2. Crime must be considered an injury to society and the injury should be measured based on the gravity of the crime. In other words, a hierarchy of crime must be created that runs the gambit from low impact crimes to high impact crimes, and those that have the greatest impact on society should be punished the most severely.

3. Prevention of crime is more important than punishment for crime; therefore, codes and procedures must be written and distributed so that the general public knows what is against the law and understands the process of determining guilt or innocence. This was the real beginning of a legal code and a set of legal processes that were widely disseminated and known to all.

4. Secret accusations and torture must be eliminated. Trials should be public and

speedy, and treatment prior to trial should be humane. This principle set the stage for the Constitutional rights we enjoy today by shifting the burden of proof from “guilty until you prove yourself innocent” to “innocent until proven guilty”.

5. The purpose of punishment is crime deterrence, not social revenge; therefore punishment should be swift, certain, and must match the magnitude of the crime. The creation of a scale of justice emerged from this idea, leading to penalties that more closely matched the injury of the crime against society.

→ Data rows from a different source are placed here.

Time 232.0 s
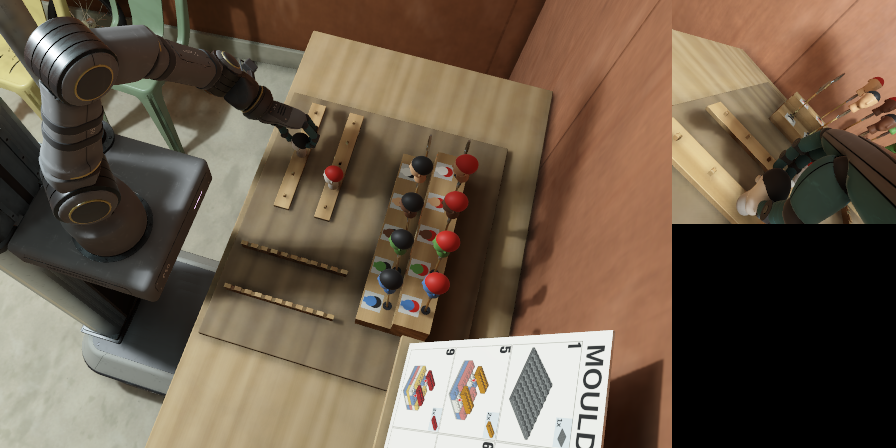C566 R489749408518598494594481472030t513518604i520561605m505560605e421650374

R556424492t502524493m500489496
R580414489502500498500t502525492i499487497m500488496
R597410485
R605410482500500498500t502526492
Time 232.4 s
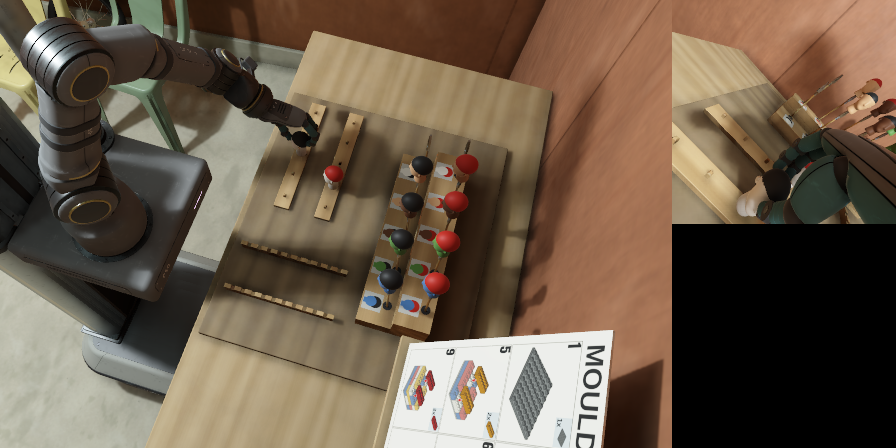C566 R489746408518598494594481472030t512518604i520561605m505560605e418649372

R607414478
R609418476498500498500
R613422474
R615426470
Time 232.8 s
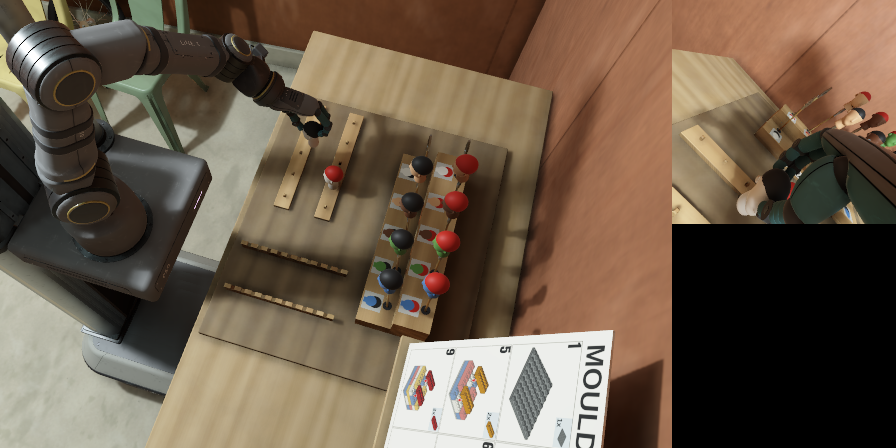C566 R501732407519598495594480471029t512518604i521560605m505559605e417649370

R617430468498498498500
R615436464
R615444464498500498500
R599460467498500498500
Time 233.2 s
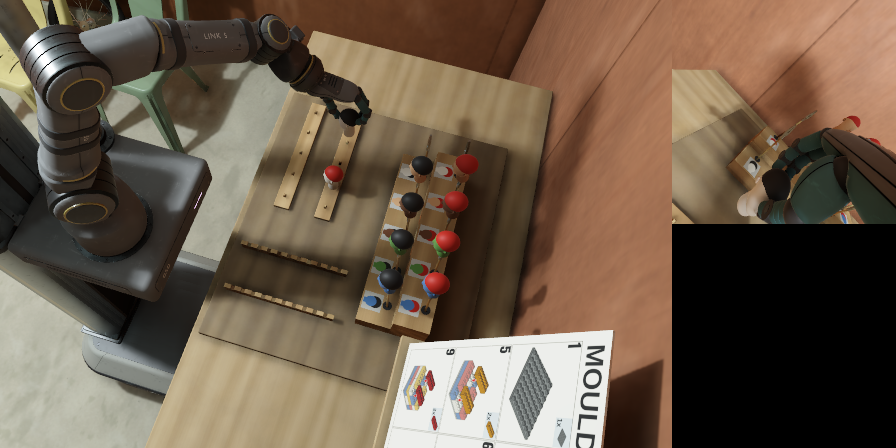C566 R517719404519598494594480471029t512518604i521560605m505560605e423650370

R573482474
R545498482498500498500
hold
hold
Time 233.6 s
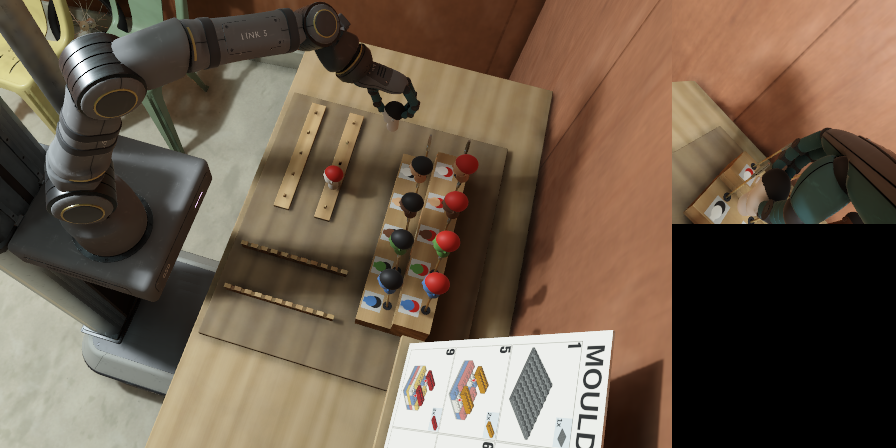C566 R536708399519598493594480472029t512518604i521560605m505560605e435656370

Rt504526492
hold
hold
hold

6. Incarceration should become the foundation of a penalty structure; with sanitary conditions and separation of offenders by age, sex, and offense. This principle created the idea of a classification system for incarceration – the grouping of like offenders in living areas to prevent the co-mingling of dissimilar groups.

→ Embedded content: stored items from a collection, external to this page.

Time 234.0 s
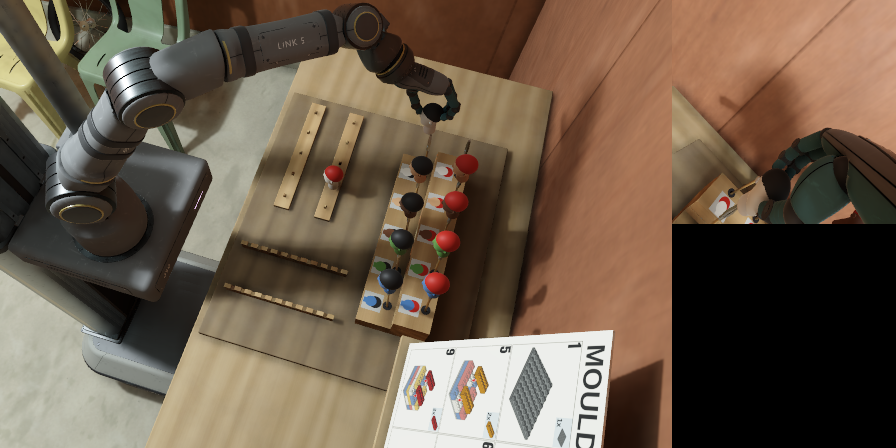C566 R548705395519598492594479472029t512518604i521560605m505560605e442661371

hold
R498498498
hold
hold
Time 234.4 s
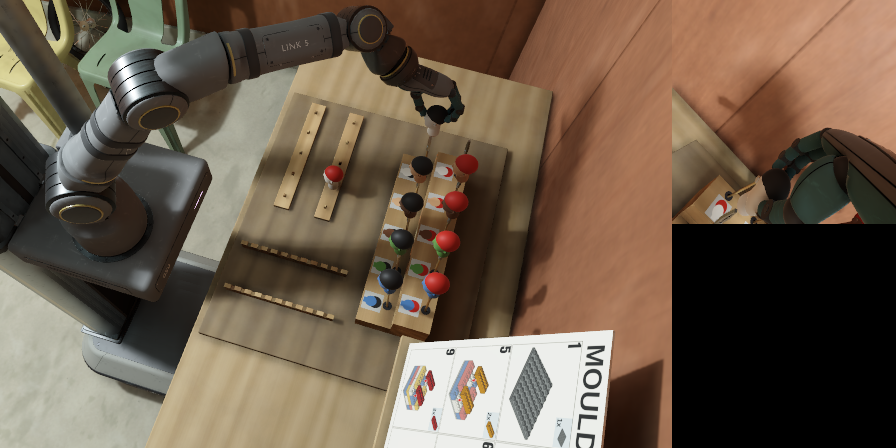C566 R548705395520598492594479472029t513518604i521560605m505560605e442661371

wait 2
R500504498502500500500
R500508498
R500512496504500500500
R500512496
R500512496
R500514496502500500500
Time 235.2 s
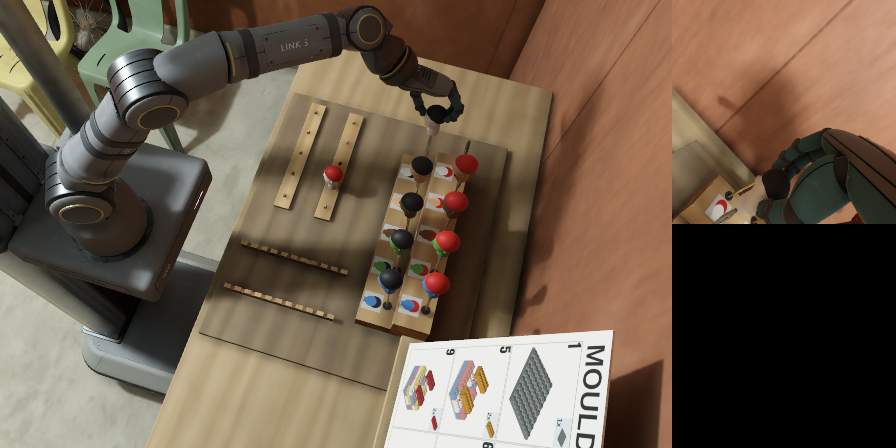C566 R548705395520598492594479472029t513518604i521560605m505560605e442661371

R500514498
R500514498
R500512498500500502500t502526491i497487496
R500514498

Beccaria’s ideas took hold around the world with France adopting them into the French Code of 1791. He summarized his thinking as follows, ”In order for punishment not to be, in every instance, an act of violence of one or many against a private citizen, it must be essentially public, prompt, necessary, the least possible in the given circumstances, proportionate to the crime, dictated by laws”.

b. Jeremy Bentham was an English scholar who is best known for his utilitarian theories encompassing the concept of free will and Hedonistic Calculus. (He was also certifiably crazy.) He believed that the foundation for society should be “the greatest happiness of the greatest number” and promoted utilitarianism as a method of promoting stability within society by focusing on discouraging wrong-doers from crime by identifying their

individual balance point between pleasure and pain. He coined this balance “hedonistic calculus” – the concept of making sure that an offender receives just enough punishment (pain) to overcome any pleasure he may have derived from the commission of the criminal act. He focused on reforming the criminal laws of England so that they did not emphasize punishment, but rather deterrence and prevention of crime. He contended that “The goal was not to avenge the illegal act but to prevent the commission of such an act in the first place”.

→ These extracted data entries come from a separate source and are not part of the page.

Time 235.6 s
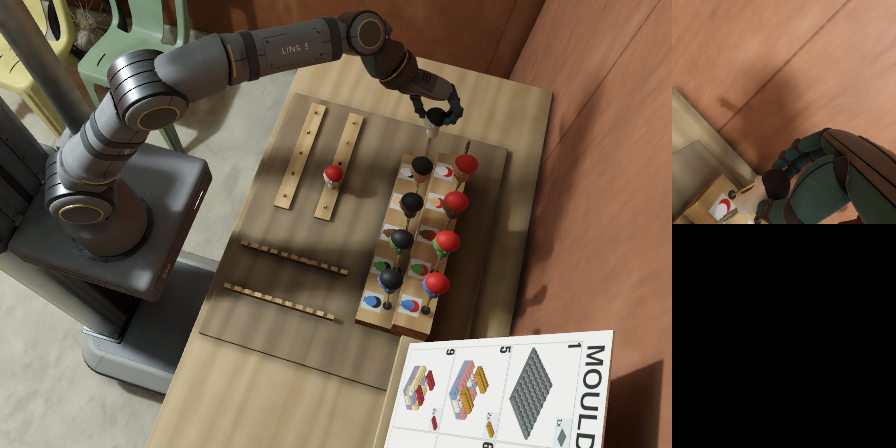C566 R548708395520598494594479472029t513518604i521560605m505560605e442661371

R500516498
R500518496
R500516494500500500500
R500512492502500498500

c. John Howard was the high Sheriff of Bedfordshire England and as part of his responsibilities, he toured his local jail. He was appalled at the conditions under which citizens and offenders were held and set out to survey as many jails across Europe as possible. He found that most of the jails and prisons he inspected were in poor condition, and there was no structure or order within them. His work, unlike that of Beccaria and Bentham, focused not on lofty theories of crime and punishment, but on the reality of punishment for those who were subject to it. As a result of his work, he and others drafted the Penitentiary Act of 1779, which set down four principles for incarceration:

1. Places of incarceration must be secure and sanitary.

2. There should be instituted a regular series of systematic inspections of jails and prisons.

3. There should be no fees assessed on those incarcerated.

4. Each place of incarceration should have in its structure a method for reforming those incarcerated therein.

Howard advocated a twofold purpose for incarceration – to punish those who have committed crime and to reform them, so that they emerged as contributing members of society. He died of typhus (otherwise known as jail fever) in 1790, caught while inspecting jails.

We will see more of these scholars’ ideas emerge as we look at the development of corrections in America.